We chose Kubeflow Training Operator to manage distributed training environments. The Training Operator provides a high-level abstraction for training jobs, allowing researchers to utilize all available GPUs in the cluster for parallel training. But in v1.6, the version we used, the Training Operator does not support external engine like Argo Workflows. So we used pure Kubeflow Training Operator to manage distributed training environments.

The Training Operator allows researchers to define training jobs with custom resources, such as the number of GPUs, memory, and CPU cores. We configured a certain training job with 8 GPUs from 2 GPU servers, and the job was distributed across the GPUs for parallel training. This approach allowed researchers to accelerate the training process and utilize all available GPU resources in the cluster without setting up additional infrastructure.

3.5. Deploy JupyterHub for Researchers

We chose JupyterLab in the first place, but we decided to use JupyterHub for researchers to access the cluster. JupyterHub provides current status of the cluster and researchers can figure how many resources are available in the cluster.

We setup the pre-built notebook images for researchers to use. The images contain the necessary libraries and tools for ML research, such as TensorFlow, PyTorch, and scikit-learn. Researchers can easily access the data lakes with provisioned NFS storage and run experiments without worrying about resource constraints.

4. Summary

In this project, we built an on-premise MLOps cluster with the latest open-source projects, including Kubeflow, Argo Workflows, and JupyterHub.

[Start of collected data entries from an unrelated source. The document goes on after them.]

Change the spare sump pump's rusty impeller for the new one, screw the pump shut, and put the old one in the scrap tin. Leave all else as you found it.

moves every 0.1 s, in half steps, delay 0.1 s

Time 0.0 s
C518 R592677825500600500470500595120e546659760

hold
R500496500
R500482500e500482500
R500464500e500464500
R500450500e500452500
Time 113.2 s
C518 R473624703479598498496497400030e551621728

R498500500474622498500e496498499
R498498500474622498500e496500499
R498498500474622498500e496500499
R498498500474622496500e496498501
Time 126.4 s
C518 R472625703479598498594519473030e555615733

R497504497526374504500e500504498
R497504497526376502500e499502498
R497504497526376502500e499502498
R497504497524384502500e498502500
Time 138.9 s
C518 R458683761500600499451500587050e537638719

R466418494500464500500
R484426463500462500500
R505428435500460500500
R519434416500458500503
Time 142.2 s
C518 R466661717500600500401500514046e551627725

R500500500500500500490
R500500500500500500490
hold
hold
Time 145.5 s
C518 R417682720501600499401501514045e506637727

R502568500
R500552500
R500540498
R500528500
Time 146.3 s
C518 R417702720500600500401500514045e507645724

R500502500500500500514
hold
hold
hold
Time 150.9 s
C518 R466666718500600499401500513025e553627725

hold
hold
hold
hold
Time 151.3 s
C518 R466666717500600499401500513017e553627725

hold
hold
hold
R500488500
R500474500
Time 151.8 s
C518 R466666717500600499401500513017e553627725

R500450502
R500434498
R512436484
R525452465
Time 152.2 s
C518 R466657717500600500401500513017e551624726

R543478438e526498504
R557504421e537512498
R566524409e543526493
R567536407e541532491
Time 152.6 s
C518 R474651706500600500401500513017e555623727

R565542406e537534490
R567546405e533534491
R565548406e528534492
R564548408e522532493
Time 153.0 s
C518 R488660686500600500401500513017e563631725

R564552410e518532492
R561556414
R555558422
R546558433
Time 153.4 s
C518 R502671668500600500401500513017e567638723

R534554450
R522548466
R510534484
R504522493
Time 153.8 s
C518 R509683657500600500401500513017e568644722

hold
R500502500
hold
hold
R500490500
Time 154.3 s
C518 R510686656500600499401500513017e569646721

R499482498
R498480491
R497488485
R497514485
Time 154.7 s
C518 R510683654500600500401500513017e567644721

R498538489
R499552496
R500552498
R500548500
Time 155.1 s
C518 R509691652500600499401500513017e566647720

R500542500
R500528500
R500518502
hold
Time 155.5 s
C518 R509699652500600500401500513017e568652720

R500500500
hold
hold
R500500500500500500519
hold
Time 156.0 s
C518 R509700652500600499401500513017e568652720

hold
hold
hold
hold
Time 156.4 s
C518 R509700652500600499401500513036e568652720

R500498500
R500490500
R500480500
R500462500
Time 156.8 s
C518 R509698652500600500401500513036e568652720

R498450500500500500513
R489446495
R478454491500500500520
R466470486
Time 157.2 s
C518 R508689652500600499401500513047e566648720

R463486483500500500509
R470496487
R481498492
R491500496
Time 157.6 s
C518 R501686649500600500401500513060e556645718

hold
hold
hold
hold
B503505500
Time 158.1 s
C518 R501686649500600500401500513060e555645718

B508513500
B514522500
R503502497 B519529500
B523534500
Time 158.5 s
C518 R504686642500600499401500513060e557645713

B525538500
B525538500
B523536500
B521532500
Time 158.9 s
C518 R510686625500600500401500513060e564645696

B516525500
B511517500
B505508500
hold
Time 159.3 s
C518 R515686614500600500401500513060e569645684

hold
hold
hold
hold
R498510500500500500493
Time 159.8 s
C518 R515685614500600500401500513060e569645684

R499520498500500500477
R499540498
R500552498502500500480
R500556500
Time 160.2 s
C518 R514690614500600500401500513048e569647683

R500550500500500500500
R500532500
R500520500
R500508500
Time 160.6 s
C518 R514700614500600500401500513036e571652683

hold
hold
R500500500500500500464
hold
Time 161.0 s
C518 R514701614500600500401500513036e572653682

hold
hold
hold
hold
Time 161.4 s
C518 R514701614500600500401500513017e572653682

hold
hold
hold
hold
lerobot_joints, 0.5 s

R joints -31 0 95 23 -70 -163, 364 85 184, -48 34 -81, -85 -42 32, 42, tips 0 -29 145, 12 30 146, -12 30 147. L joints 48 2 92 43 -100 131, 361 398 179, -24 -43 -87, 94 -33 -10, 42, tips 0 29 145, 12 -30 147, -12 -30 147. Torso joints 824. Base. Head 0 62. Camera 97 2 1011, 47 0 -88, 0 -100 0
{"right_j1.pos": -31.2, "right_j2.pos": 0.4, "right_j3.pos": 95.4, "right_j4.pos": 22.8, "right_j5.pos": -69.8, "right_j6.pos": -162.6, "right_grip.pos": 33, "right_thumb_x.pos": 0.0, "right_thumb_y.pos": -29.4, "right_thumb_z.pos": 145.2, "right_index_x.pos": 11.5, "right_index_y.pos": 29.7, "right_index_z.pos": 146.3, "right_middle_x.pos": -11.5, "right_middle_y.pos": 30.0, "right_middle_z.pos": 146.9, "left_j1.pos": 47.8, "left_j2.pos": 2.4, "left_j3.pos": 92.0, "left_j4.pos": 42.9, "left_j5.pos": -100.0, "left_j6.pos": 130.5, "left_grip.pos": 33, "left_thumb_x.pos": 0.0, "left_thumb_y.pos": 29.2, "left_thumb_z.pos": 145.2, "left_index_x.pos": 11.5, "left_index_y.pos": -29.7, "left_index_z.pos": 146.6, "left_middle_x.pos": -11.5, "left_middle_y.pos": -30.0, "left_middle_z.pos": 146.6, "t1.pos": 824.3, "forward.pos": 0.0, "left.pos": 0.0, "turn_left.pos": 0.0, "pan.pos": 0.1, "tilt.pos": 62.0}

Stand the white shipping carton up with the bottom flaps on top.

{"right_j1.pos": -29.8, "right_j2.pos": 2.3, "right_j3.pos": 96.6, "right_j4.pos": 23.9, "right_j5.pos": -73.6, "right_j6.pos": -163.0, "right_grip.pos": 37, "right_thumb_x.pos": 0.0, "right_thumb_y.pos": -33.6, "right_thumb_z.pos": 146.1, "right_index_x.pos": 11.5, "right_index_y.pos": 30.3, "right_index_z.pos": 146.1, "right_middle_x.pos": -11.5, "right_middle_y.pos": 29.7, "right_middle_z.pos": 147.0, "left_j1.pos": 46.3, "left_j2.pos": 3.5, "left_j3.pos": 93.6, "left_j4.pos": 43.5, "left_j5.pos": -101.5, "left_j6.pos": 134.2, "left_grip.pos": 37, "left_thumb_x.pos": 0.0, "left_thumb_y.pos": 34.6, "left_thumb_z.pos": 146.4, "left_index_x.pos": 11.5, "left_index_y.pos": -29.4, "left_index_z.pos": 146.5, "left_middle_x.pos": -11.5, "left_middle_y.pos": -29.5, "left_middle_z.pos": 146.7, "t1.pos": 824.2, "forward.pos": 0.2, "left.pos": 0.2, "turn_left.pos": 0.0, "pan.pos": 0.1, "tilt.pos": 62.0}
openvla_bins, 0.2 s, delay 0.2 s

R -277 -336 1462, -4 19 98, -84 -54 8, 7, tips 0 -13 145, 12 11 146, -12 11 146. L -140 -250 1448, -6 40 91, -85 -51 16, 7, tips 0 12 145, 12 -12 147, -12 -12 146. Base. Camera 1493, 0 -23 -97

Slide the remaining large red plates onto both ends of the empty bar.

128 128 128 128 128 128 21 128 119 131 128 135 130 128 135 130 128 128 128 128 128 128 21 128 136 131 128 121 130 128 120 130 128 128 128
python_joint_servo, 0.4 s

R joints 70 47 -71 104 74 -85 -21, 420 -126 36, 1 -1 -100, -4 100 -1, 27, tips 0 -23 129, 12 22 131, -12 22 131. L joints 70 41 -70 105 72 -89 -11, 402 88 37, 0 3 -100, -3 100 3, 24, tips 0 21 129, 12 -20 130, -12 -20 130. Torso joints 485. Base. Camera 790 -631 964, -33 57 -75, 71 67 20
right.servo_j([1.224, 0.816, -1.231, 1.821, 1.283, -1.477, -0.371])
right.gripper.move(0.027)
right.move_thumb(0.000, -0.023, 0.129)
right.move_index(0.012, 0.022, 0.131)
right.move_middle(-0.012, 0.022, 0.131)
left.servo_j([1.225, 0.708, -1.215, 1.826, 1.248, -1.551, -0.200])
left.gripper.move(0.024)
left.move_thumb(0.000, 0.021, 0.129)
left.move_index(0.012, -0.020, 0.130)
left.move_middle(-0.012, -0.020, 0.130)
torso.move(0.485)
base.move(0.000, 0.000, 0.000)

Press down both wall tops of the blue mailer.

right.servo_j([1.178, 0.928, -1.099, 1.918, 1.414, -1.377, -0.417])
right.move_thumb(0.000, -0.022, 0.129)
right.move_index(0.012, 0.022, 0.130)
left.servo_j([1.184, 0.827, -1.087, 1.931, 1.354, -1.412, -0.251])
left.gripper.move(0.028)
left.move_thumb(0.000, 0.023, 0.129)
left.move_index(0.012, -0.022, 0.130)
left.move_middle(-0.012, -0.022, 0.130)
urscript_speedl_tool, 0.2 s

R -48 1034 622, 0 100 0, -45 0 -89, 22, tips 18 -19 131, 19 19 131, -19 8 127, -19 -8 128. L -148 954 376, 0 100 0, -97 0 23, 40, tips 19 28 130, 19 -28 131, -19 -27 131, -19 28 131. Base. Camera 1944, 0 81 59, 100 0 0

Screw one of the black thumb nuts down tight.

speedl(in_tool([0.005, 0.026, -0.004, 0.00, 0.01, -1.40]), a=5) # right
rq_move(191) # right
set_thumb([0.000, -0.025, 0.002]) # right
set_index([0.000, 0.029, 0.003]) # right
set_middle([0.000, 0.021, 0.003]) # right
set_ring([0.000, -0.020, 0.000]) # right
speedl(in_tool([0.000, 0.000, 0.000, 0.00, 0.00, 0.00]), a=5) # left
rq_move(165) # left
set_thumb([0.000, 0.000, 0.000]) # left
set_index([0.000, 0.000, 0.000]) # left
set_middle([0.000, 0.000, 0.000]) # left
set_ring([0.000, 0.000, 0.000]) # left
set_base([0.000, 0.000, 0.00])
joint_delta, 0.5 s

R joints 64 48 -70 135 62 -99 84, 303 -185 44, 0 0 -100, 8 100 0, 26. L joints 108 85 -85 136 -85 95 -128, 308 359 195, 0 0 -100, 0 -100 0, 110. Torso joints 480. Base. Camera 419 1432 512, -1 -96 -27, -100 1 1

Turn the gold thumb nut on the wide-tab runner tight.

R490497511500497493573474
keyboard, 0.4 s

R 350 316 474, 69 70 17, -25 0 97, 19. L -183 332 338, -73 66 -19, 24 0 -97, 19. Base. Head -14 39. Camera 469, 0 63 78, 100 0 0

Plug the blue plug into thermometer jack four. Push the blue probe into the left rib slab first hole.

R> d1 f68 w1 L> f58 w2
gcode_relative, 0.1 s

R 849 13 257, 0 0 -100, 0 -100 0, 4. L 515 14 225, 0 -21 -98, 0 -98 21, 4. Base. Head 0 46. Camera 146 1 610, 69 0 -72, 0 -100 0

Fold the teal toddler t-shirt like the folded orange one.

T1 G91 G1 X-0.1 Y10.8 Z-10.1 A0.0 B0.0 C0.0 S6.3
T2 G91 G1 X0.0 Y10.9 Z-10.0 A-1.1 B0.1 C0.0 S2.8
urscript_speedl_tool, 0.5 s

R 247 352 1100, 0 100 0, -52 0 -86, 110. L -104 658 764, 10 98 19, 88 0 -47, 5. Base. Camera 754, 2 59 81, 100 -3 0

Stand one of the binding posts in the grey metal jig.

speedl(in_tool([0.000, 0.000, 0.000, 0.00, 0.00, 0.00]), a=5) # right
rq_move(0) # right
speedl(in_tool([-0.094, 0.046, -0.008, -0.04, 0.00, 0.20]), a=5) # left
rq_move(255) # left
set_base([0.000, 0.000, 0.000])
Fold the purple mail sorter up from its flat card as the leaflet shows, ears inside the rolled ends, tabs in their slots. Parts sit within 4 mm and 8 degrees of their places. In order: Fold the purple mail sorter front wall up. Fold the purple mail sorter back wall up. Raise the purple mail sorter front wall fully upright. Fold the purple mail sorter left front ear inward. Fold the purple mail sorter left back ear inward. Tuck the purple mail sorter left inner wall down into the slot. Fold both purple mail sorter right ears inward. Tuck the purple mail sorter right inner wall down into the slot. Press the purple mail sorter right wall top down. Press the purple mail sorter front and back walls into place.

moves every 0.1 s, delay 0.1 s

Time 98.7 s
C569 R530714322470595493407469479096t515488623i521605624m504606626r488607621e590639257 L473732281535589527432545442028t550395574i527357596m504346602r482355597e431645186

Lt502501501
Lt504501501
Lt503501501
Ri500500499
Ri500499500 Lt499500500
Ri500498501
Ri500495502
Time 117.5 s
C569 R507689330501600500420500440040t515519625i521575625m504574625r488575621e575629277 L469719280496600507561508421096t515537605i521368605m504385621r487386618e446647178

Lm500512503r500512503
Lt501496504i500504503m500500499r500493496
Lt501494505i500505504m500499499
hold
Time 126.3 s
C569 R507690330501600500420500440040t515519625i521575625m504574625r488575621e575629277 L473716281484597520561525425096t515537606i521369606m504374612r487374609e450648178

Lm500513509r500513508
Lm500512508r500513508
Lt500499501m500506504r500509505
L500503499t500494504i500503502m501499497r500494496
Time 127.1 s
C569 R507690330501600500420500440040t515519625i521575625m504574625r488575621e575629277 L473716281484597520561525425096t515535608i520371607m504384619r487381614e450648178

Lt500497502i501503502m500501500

The cluster provides researchers with a flexible and scalable environment for developing and running ML experiments. With limited GPU resources, the cluster can efficiently utilize all available GPUs in the cluster, reducing underutilized GPU time and optimizing the cost of running ML workloads.

5. Future Works

In the future, we are planning to enhnace user experience. ML researchers asked two convinent functions:

  • Monitoring: Researchers want to monitor the progress of their experiments and visualize the results in real-time. We are planning to integrate Grafana to provide monitoring dashboards for researchers.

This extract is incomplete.